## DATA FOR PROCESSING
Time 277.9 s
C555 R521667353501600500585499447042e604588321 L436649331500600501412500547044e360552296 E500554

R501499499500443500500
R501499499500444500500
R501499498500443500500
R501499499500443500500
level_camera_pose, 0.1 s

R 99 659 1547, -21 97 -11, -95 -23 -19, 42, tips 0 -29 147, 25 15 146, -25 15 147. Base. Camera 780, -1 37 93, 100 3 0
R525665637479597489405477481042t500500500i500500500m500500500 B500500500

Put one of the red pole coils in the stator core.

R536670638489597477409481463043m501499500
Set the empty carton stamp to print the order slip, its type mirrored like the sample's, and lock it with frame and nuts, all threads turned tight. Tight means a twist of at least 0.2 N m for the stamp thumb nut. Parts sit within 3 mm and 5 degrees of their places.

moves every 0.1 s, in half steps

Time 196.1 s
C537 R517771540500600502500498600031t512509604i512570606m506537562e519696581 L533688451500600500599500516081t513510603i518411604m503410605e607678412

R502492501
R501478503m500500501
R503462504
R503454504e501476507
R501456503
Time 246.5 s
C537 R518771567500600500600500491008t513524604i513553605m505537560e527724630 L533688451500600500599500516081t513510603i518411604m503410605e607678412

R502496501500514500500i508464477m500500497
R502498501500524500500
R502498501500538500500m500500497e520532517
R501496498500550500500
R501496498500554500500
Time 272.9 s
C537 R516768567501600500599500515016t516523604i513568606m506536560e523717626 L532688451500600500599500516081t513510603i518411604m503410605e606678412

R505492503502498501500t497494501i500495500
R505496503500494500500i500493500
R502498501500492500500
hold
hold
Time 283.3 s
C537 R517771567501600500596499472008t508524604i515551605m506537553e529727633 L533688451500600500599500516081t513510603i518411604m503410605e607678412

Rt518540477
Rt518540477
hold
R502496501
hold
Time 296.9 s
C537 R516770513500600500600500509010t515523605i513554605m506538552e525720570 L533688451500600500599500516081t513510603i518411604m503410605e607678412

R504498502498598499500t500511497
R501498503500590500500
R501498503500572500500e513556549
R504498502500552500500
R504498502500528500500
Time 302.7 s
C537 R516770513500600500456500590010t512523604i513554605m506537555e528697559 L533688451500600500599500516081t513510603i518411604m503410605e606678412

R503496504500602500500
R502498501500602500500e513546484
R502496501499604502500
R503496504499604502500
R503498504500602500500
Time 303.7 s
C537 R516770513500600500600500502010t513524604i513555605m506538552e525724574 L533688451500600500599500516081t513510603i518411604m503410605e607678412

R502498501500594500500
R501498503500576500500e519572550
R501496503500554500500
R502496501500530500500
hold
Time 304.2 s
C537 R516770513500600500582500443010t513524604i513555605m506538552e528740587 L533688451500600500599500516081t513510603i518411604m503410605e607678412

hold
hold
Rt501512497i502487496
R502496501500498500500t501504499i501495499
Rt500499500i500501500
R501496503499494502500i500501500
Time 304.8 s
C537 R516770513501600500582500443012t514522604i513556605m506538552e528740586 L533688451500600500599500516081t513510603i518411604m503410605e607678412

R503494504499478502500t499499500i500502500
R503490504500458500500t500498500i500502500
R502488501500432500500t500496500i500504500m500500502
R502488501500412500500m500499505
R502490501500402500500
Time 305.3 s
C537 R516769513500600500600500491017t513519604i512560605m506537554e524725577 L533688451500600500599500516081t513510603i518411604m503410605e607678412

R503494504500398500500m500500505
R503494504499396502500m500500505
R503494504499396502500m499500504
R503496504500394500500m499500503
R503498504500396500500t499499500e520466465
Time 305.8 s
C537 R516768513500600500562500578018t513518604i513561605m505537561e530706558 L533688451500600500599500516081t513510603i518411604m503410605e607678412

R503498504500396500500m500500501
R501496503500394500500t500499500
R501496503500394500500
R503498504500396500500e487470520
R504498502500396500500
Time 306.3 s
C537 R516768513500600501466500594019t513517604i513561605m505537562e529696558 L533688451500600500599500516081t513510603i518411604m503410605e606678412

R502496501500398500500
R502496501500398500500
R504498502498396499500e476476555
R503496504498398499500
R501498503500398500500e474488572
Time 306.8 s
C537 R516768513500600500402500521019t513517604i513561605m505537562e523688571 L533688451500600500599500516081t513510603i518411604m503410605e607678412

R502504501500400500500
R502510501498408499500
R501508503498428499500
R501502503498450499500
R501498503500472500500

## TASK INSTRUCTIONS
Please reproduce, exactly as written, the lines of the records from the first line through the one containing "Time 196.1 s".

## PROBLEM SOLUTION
Time 277.9 s
C555 R521667353501600500585499447042e604588321 L436649331500600501412500547044e360552296 E500554

R501499499500443500500
R501499499500444500500
R501499498500443500500
R501499499500443500500
level_camera_pose, 0.1 s

R 99 659 1547, -21 97 -11, -95 -23 -19, 42, tips 0 -29 147, 25 15 146, -25 15 147. Base. Camera 780, -1 37 93, 100 3 0
R525665637479597489405477481042t500500500i500500500m500500500 B500500500

Put one of the red pole coils in the stator core.

R536670638489597477409481463043m501499500
Set the empty carton stamp to print the order slip, its type mirrored like the sample's, and lock it with frame and nuts, all threads turned tight. Tight means a twist of at least 0.2 N m for the stamp thumb nut. Parts sit within 3 mm and 5 degrees of their places.

moves every 0.1 s, in half steps

Time 196.1 s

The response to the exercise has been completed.